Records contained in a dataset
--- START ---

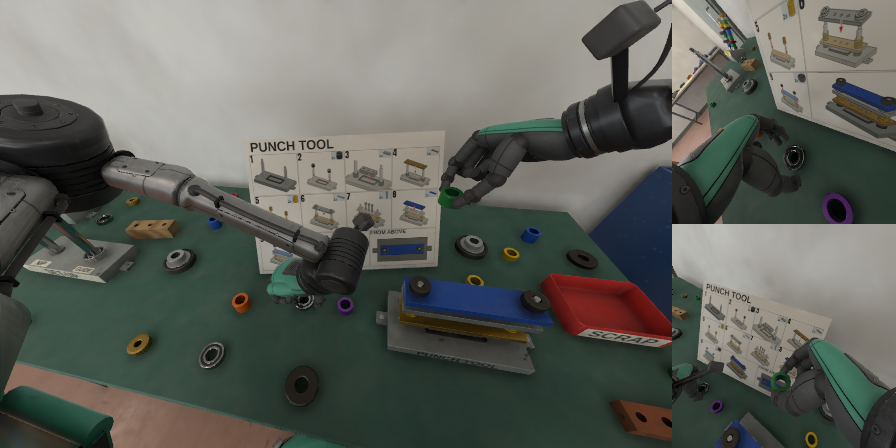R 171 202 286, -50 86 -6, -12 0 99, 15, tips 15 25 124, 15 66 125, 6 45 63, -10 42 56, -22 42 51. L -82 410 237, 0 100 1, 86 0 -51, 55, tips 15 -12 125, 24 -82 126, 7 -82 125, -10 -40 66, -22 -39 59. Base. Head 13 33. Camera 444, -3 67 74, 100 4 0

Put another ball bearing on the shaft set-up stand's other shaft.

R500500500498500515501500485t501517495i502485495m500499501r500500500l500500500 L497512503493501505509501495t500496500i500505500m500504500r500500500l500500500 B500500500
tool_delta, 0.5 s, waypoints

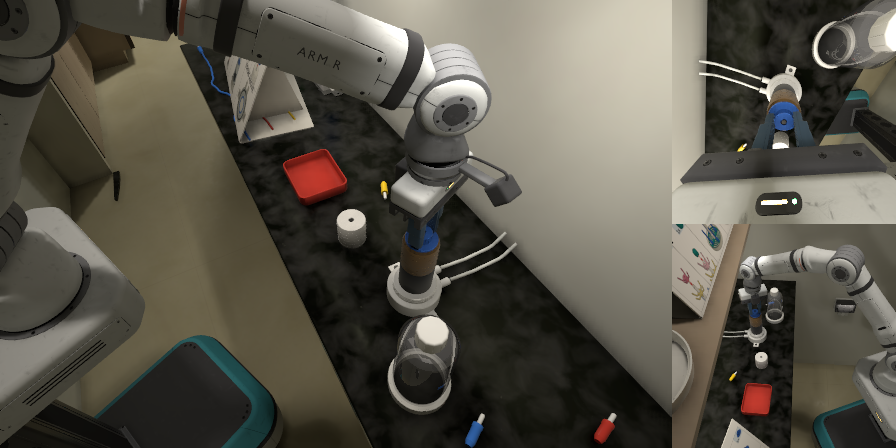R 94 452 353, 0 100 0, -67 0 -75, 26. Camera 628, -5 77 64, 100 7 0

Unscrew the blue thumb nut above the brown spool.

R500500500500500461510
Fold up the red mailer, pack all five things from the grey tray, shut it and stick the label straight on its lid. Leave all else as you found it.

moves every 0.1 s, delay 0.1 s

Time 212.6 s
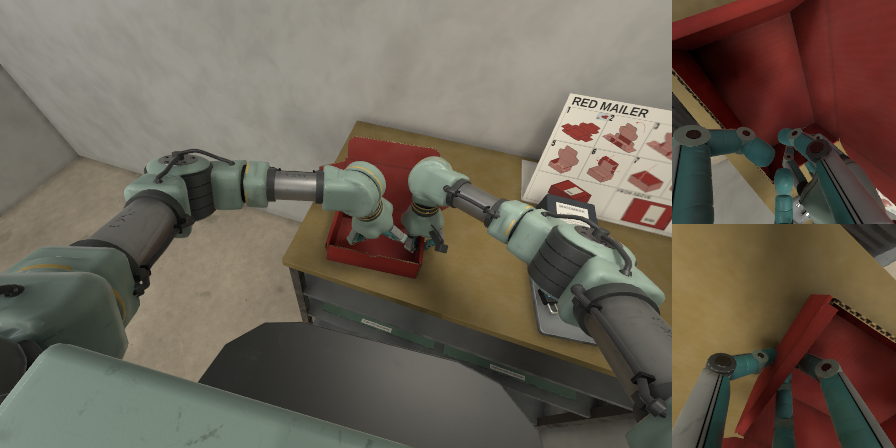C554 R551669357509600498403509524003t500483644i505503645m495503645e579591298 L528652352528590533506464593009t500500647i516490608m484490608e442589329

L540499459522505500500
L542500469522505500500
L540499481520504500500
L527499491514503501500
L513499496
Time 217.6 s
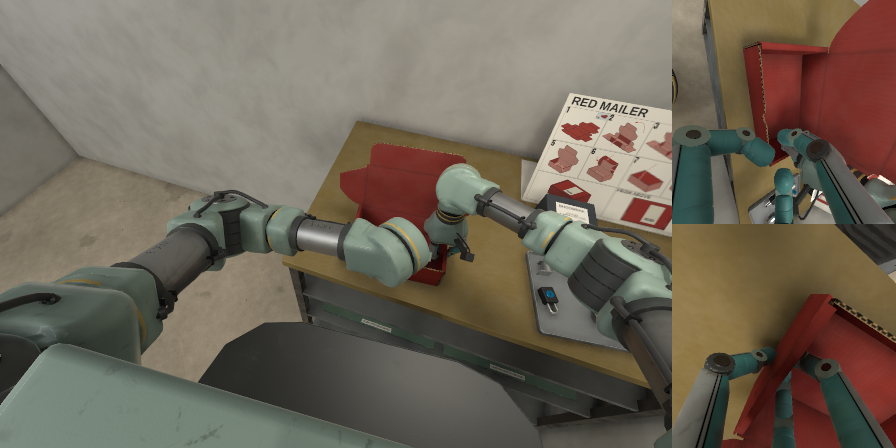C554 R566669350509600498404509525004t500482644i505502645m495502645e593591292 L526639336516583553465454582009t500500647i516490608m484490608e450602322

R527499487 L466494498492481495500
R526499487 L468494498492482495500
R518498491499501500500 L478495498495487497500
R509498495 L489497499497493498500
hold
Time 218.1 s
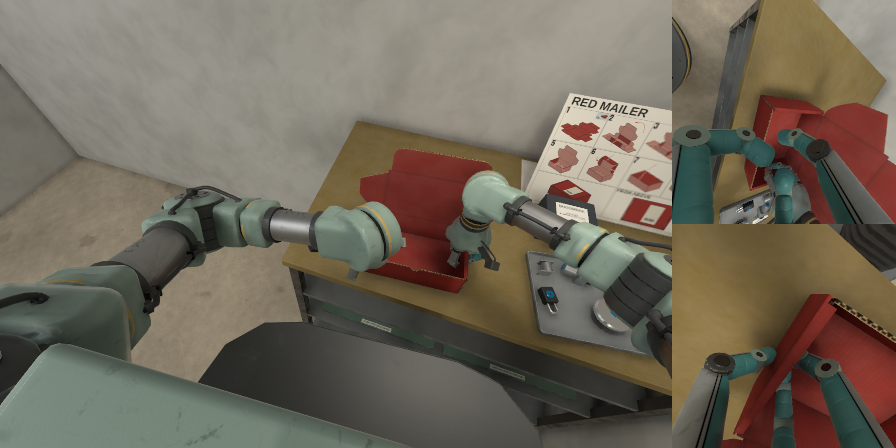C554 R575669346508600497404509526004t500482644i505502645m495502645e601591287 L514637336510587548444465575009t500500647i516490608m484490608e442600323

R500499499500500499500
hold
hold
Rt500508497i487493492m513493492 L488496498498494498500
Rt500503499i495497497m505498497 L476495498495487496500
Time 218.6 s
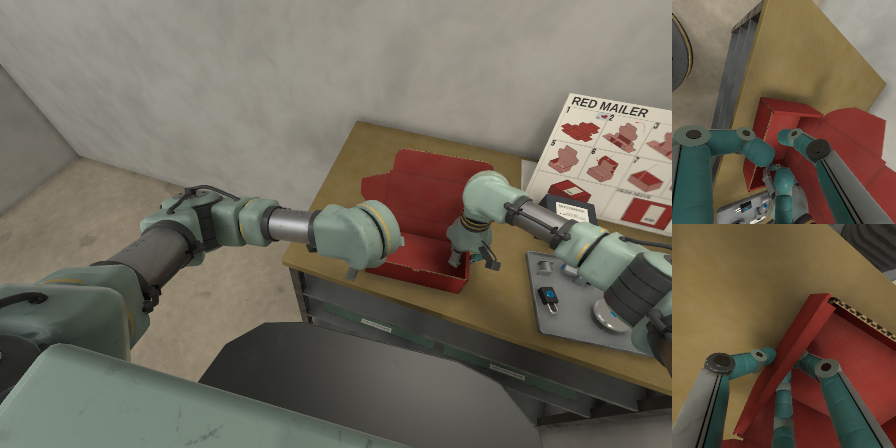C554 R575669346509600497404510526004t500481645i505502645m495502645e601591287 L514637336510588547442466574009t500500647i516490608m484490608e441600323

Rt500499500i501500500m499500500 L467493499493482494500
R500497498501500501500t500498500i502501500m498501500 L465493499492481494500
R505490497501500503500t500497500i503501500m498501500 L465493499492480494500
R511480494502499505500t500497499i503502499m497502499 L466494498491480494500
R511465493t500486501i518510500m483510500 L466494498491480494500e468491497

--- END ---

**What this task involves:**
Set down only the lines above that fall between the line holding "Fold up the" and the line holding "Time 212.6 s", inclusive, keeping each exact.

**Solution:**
Fold up the red mailer, pack all five things from the grey tray, shut it and stick the label straight on its lid. Leave all else as you found it.

moves every 0.1 s, delay 0.1 s

Time 212.6 s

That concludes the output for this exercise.